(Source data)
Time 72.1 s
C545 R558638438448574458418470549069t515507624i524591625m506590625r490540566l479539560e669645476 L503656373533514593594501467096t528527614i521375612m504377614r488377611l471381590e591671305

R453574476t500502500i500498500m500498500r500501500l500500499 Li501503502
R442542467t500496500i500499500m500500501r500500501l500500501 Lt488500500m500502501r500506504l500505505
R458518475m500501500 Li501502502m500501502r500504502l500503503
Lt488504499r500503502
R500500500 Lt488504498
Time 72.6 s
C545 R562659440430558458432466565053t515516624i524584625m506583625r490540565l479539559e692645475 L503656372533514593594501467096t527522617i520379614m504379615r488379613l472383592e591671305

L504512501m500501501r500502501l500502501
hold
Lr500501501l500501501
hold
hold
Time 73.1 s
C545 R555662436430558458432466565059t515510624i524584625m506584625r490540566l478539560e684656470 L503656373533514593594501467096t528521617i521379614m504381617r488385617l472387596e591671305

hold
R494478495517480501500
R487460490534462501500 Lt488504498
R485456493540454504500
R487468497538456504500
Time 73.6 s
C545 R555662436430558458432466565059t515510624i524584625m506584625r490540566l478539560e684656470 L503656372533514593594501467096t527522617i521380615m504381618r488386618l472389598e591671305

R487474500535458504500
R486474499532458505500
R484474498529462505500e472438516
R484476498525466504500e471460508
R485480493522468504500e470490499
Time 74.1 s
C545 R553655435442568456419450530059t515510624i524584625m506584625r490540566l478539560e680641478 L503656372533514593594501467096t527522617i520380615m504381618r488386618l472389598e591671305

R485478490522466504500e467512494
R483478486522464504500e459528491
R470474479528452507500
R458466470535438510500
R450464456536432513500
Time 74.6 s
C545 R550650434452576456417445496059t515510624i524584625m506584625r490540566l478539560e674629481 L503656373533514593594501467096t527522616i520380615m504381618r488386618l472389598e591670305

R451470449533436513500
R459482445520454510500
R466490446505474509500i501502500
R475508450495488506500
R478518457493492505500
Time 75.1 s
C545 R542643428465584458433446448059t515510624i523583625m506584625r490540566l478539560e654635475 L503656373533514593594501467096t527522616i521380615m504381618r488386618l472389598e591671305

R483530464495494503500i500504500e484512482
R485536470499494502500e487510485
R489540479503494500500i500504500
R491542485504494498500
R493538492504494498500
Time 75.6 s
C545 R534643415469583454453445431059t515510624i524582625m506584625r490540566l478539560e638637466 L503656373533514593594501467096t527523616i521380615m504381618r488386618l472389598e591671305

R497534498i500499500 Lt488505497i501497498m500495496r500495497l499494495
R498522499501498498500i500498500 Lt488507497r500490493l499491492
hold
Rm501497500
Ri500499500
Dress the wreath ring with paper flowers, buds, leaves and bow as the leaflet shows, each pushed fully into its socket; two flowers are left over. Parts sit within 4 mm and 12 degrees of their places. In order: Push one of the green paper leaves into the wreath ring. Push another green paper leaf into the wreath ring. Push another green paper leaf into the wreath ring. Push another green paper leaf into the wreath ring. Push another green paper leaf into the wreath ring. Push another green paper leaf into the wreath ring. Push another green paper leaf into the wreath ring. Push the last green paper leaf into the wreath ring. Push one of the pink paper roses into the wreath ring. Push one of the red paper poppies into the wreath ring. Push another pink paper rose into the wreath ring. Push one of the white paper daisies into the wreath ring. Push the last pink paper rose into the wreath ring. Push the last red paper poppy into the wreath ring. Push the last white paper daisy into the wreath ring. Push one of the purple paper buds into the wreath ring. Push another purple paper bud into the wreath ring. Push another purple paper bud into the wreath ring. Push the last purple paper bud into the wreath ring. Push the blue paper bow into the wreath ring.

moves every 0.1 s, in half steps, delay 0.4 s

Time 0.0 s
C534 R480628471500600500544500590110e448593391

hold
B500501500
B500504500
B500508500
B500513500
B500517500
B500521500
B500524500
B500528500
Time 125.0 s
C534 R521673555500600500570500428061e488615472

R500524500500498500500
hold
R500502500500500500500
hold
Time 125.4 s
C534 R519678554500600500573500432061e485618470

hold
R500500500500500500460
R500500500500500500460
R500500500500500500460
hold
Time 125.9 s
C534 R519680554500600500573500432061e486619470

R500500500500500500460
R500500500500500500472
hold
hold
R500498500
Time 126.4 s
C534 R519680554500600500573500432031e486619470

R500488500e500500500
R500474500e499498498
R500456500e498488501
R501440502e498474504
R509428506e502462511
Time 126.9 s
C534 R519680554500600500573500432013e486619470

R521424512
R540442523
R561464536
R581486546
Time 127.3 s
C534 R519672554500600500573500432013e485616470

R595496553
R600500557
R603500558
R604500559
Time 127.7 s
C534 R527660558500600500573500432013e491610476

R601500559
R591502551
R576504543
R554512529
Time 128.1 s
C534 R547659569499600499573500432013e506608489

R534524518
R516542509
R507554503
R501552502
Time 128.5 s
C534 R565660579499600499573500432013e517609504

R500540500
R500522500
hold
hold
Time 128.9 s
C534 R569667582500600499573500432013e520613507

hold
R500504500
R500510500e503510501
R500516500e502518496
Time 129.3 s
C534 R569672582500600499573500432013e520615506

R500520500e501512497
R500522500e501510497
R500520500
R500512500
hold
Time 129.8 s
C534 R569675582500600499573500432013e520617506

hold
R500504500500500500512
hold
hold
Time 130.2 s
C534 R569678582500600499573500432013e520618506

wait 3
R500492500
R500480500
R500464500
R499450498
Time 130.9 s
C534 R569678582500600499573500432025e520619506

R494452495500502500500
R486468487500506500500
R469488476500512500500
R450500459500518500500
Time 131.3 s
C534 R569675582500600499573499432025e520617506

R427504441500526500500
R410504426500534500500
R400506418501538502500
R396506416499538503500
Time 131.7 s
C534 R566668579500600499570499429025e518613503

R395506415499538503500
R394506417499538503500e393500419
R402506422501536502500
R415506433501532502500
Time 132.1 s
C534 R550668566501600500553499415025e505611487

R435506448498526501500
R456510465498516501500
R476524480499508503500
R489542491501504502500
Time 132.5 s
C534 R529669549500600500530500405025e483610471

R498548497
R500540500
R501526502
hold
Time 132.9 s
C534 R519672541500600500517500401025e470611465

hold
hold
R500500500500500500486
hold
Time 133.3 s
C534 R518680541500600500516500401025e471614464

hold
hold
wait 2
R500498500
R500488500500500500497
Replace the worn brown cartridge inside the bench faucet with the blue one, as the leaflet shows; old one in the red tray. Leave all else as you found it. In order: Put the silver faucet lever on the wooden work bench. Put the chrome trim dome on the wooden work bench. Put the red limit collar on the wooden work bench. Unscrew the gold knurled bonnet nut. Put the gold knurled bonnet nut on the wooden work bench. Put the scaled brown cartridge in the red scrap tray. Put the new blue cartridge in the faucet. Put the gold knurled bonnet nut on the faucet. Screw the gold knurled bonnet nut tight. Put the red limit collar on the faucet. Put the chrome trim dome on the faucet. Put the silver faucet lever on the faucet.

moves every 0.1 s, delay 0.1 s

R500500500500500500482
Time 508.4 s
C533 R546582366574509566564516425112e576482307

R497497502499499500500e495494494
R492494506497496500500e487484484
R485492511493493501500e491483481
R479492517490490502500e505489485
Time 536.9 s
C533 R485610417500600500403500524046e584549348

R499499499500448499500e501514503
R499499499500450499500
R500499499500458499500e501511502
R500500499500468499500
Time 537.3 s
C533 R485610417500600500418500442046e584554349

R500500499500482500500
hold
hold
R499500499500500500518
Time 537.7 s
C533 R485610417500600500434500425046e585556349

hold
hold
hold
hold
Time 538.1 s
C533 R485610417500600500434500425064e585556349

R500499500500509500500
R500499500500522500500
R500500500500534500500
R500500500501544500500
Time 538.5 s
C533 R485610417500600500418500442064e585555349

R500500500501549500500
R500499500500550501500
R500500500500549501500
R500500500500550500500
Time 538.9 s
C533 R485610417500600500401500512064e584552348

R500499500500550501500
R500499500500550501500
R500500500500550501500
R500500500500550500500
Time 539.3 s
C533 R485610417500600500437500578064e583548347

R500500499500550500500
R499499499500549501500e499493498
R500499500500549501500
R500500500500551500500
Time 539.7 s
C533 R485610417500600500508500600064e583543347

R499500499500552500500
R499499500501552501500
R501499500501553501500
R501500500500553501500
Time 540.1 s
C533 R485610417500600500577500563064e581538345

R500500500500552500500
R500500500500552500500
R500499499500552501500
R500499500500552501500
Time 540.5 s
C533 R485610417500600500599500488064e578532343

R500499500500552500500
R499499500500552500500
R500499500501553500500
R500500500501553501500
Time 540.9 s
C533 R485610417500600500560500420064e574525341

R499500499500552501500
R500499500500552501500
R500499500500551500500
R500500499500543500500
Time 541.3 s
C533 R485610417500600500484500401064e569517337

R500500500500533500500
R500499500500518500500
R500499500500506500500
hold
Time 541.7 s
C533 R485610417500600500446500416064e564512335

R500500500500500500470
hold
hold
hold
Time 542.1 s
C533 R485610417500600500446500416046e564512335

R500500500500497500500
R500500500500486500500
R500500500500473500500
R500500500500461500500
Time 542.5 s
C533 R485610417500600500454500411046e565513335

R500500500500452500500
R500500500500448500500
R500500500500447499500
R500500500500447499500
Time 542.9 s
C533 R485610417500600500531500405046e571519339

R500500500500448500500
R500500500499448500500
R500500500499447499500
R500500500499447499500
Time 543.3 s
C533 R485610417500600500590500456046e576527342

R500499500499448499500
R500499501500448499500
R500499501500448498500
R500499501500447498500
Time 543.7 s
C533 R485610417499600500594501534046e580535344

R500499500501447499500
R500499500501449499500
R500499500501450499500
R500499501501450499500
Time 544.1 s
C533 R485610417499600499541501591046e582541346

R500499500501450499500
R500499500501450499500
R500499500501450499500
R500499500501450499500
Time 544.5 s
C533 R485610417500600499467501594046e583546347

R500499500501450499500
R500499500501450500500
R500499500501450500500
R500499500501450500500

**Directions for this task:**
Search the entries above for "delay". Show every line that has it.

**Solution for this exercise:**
moves every 0.1 s, in half steps, delay 0.4 s
moves every 0.1 s, delay 0.1 s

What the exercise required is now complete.